Sunday, April 23, 2017

Report on Clipper Round the World Race Deaths Released

The Clipper Round the World Race is a race around the world held every two years sailed with a professional captain and paying amateur crews. In nine races starting in 1996, the contests were sailed without loss of life. That tragically changed in the 2015-2016 race, when two sailors, Andrew Ashman, 49, and Sarah Young, 40, both died in separate incidents on the same boat, IchorCoal. Last week, the UK's Marine Accident Investigation Board (MAIB) released their report on the two deaths. The report recommended that a second professional seafarer be aboard the boats during the race, that man-overboard drills be increased and that the use and strength of certain high strength lines aboard the boats should be re-evaluated. 

Andrew Ashman died due to neck injuries when the boat gybed twice unexpectedly in September, 2105. They were sailing at night in the Atlantic off the cast of Portugal on the fourth day of the race.  Ashman was one of the more experienced amateur sailors aboard, having sailed all his life. In recognition of his experience, he was made one of the 'Watch Leaders" who were responsible for supervising the deck when the captain was below, either sleeping or performing other duties.  

The first tragedy began with equipment failure — a failed preventer strop. The boat was on a broad reach, sailing at night, with a relatively inexperienced helmsman. The wind had been around 20 knots but was increasing with gusts to 30 knots. Andrew Ashman decided that it was time to reef the main. With the concurrence of the captain, who was awake but below deck, Ashman began to organize the crew to start taking in the reef.  He was clipped onto a D ring in the cockpit was standing in what is termed a "danger zone," an area on other side of the main sheet traveler.

He stepped over the traveler and moved a step or two forward when the boat gybed unexpectedly to starboard and then quickly gybed back again to port.  The strop holding the preventer, the line intended to prevent the boom from flying uncontrolled across the deck during a gybe, broke. While it is likely that the boom passed well over his head, Ashman was probably hit by the main sheet as the traveler slid back and forth as the boat gybed to one side and then the other. He also could have been hurt by his fall. However and by whatever Ashman was hit, he suffered severe injuries to his neck and died. One of the crew on his watch, who attempted to revive Ashman, was Sarah Young.

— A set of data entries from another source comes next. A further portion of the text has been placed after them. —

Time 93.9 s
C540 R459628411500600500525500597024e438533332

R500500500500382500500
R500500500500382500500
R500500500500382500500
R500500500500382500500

In March, 2016, in heavy weather with the boat running downwind in the Pacific, Sarah Young had gone below to wake other crew members to help in sail handling. She came back into the cockpit but neglected to clip her harness onto a jack-line, d-ring, or other anchor. A wave striking the boat knocked her down and a second wave, breaking in the cockpit, carried her over the side.

Young was not wearing an exposure suit when she was washed over the side, but was wearing an inflatable PDF with a light and an AIS transponder.  When she went overboard, a crew member pushed the "Man Overboard" button on the GPS plotter to help mark her position. Because of the high winds, the captain couldn't turn the boat to return to where Young had fallen overboard without first striking the headsails. It took almost an hour to strike the sails and to motor back to where Young was drifting in the water and another twenty minutes to get her aboard. By the time they got her on deck she was unconscious. All attempts to revive her failed.

In both deaths, human error played a key role. If Andrew Ashman had not been in the "danger zone" when the boat gybed, or if Sarah Young had not failed to clip her safety harness, each might have survived. The MAIB also concluded that there was a lack of effective supervision aboard and that the boat may not have maintained a "robust safety culture."

From the report:

Lack of effective supervision featured in both accidents. … Effective supervision at the time of the previous accident would have provided an opportunity to challenge Andrew's decision to enter and remain in the cockpit danger zone. It would also have provided an opportunity to prompt him to put a more experienced crew member on the helm as steering became more difficult. The prevailing conditions and circumstances at the time of the second accident prevented the skipper from identifying that Sarah was not clipped on. However continual effective supervision during the Race prior to the accident would have provided an opportunity to challenge similar previous lapses by the crew, and would have instilled a more robust safety culture on board.